I think it’s safe to say that at least by society’s standards, I march to the beat of a different drummer. Late 60’s, no ex-wives or kids, yet not gay? Token honky in numerous all black bands? Cum laude college graduate who drove a cab and/or sold ads to whores for over 30 years? Multi-millionaire who waits to buy stuff on sale and then gets a bunch of it to save a buck? Yup! I’m the odd man out all right. Of that I have little doubt. And so it follows that as a daily volunteer, I’m not exactly like my fellow do-gooders. If I didn’t know that before, I certainly found out yesterday.
Given the average “guest” at the Catholic Worker, you’d expect violent outbursts to be the norm rather than the exception. I mean…there are more than a few mentally ill attendees down at the soup kitchen. But ours is a mellow shithole – often because the volunteers treat the guests like human beings. Which apparently makes us unique in the field…at least according to guys I talk to who come from near and far in search of a decent meal (which mostly we don’t serve) and a little compassion.

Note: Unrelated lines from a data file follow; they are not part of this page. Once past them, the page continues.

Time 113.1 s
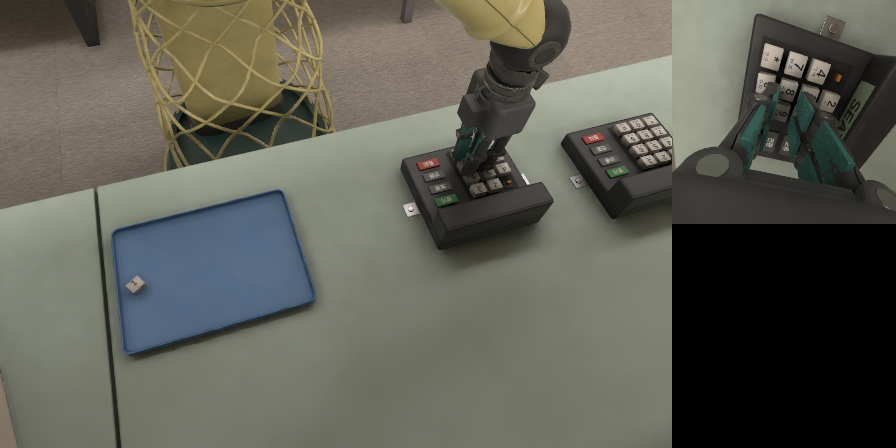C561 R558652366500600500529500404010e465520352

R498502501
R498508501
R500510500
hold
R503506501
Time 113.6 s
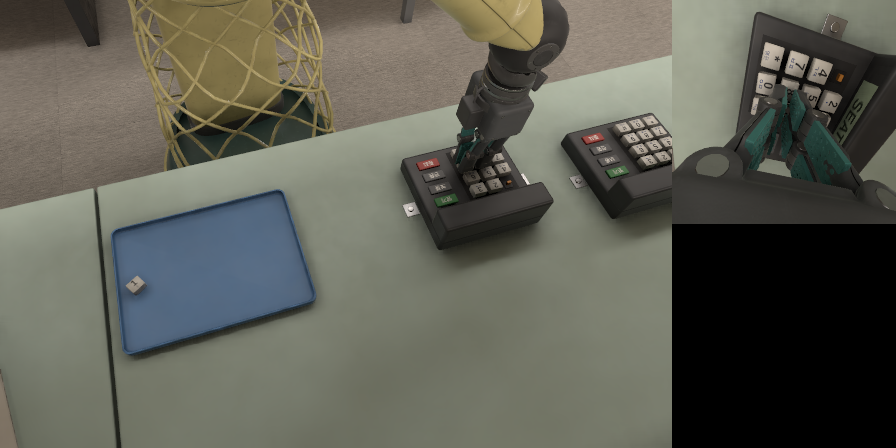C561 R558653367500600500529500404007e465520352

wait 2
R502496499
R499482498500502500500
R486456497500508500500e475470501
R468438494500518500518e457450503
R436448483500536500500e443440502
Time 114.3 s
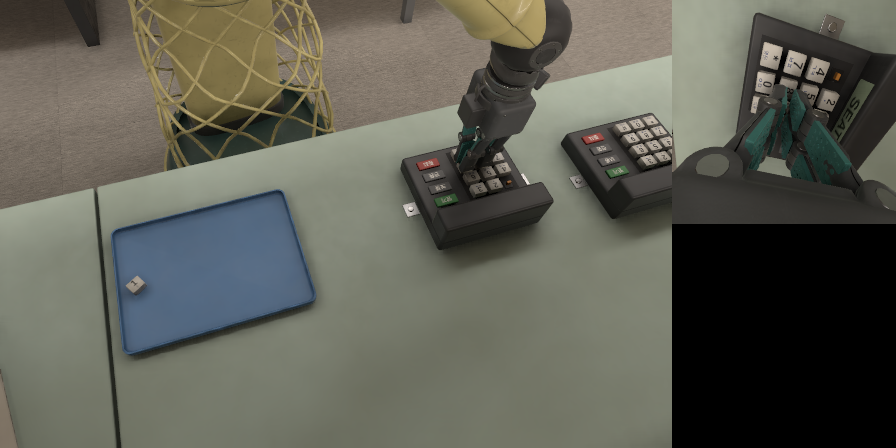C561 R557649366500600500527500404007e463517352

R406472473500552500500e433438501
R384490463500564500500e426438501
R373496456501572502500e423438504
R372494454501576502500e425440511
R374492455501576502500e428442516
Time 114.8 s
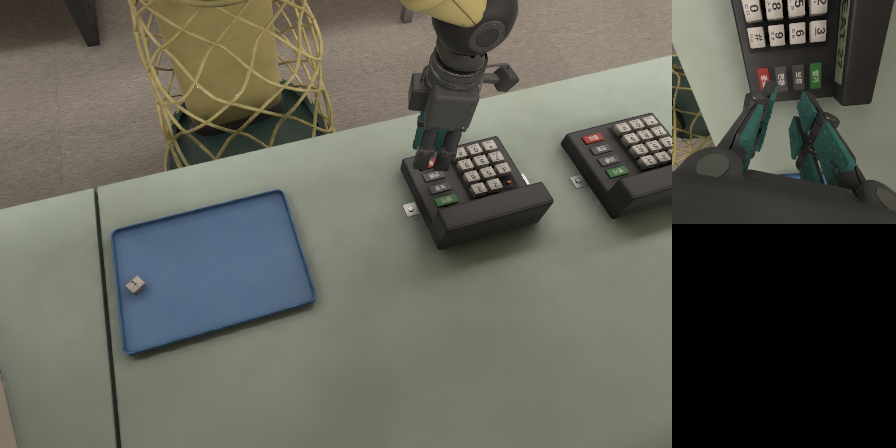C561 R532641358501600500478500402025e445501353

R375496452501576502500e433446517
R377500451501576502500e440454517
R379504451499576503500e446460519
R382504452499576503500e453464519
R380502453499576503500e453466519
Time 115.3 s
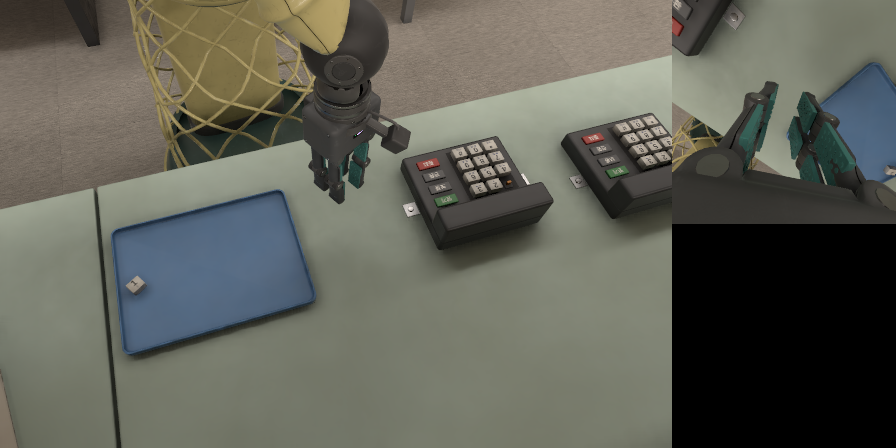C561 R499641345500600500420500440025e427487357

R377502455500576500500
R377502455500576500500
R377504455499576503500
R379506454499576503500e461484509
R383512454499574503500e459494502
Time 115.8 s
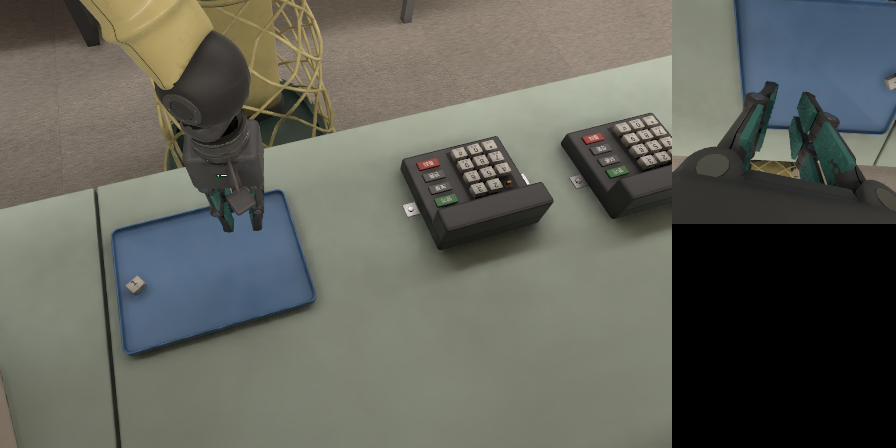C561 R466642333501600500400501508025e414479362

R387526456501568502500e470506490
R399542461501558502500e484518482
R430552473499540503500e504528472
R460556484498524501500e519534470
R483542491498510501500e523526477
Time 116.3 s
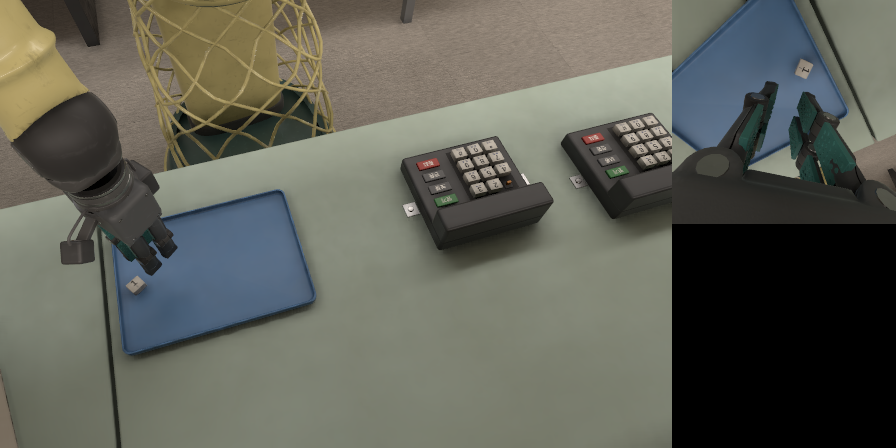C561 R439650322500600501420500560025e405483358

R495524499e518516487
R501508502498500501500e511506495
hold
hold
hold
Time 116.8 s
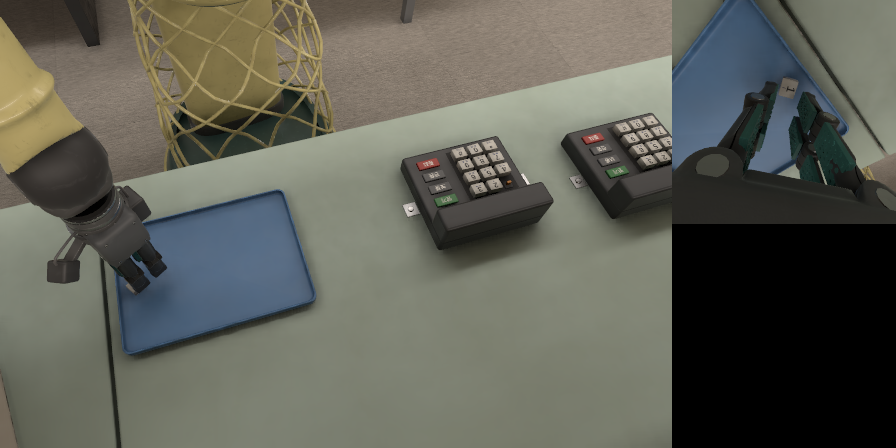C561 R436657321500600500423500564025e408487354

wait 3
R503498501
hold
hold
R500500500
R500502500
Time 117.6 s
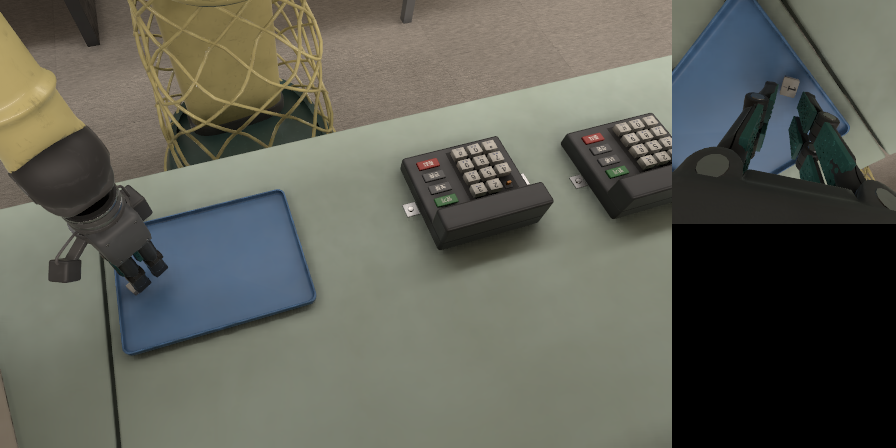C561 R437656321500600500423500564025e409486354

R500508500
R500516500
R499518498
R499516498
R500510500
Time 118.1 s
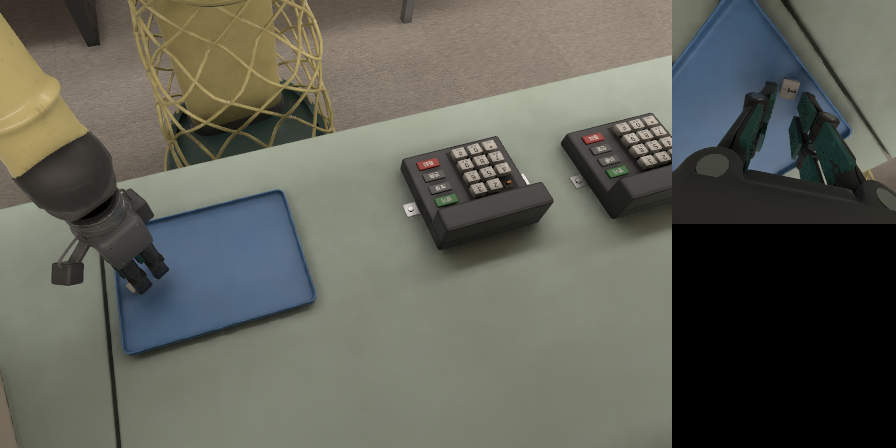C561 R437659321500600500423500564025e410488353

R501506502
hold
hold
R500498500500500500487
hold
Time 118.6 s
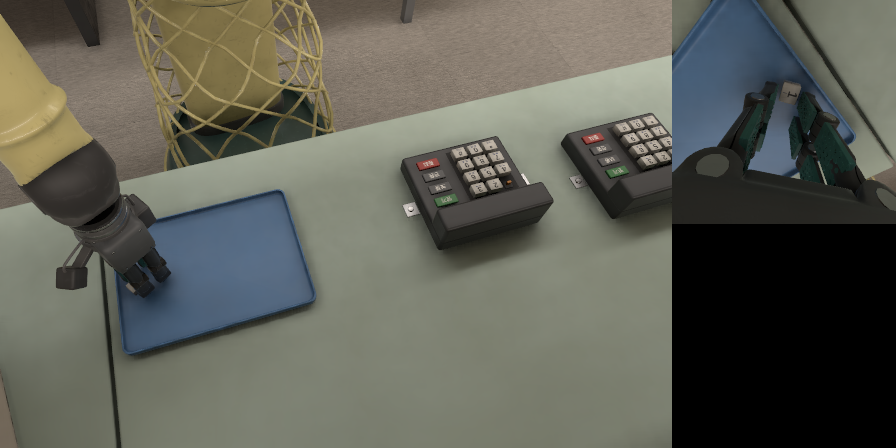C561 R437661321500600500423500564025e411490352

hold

Well anyway…the dam burst on the violence front yesterday. First, two guys faced off for a minute or two but Gregory (the Doctors Without Borders pilot) jumped in to defray the situation. And then just a minute later in a totally unrelated matter, a dude went nuts on some truly obnoxious woman and picked up one of the heavy wooden chairs to bat the beast over the head. And of course, the woman (who I knew was trouble when she walked in) picked up a chair of her own and threatened to kill the guy.
Exactly what happened to cause all this I have no idea. But I can tell you that fire was shooting out of this guy’s eyes. He was glazed over and ready to “kill a bitch.” In the meantime, I’m at the dish basins washing away while a few volunteers jumped in between the two warring parties.
Now ya see…that’s where I’m the odd man out. For a second, I did my part – holding back the woman (who was nearest to me. There were several volunteers already holding the guy back). And then I thought to myself “I made this woman for a troublemaker the instant I saw her. And I’m not gonna get hit over the head with a chair because my too-charitable fellow volunteers didn’t throw her the fuck out in the first place.”
So I backed off figuring “These two idiots wanna kill each other? Have at it. I’ll continue washing dishes.” Fortunately, nobody got hurt and the guy eventually left. But the horrible chick stayed. And she sat at the table buttering what seemed like a loaf of bread and hoarding several donuts as she talked endless shit at 100 decibels – repeating herself over and over again.
I’ve dealt with enough idiots from all walks of life to recognize this moronic syndrome when I see it. And I’m starting to get pissed off thinking “Why the fuck didn’t one of my fellow volunteers toss this shrew?” Once again, I’m the odd man out. Yes, I’m down with helping the less fortunate. But if somebody’s a piece of shit and acts that way? Go find another soup kitchen, mother fucker! You’re 86’d!”
After about 5 or 10 minutes of listening to this imbecile spouting her ignorant venom, I walked over to where she was sitting and sternly admonished her “You’re repeating yourself over and over again. It’s time to calm down!” Well, I guess I made a dent because she gave me a meek retort and actually shut the fuck up for a few minutes before beginning to boil over again – at which point she finally and mercifully left! Hallelujah! I really had no patience for the monster.
But that’s not the way my colleagues think. They tend toward the liberal side. As in “She’s had a hard life and we have to make special dispensations for the downtrodden.” Yeah? Fuck that! My attitude is “She’s a whore! Throw the bitch out on her ear and never let her back in! And then voila! No more throwing chair bull shit!
Moving on…we didn’t have a lot of volunteers yesterday. So I was working hard on a few fronts (washing dishes, filling bowls, pouring milk etc.) And I was on the dishes when the boss of the day asked if I’d make tuna salad for lunch. As I’ve noted before, I’m the go-to guy for tuna salad. Everybody seems to like the way I make it. So I switch gears to make the dish and leave the washing job to somebody else. That somebody is a milquetoast resident (or actually two of them) who are not only painfully slow at the task…but manage to plug the drains and walk away rather than clear the plumbing! (WTF!?!?)
The volunteers then sit down to eat and begin intellectualizing ad nauseum on how to break up violence. And I’m pondering “Ya did a great job at breaking up the fight. But y’all sucked at washing the dishes!” I got the idea that mostly, the volunteers had been somewhat traumatized by what they’d seen. And that’s fine. But how’s about you be traumatized while you’re washing dishes? Would that be too much to ask?
Well, bottom line: I ate my tuna salad (which was actually pretty good). And then I got up and washed the fucking dishes while everybody watched. What are ya gonna do?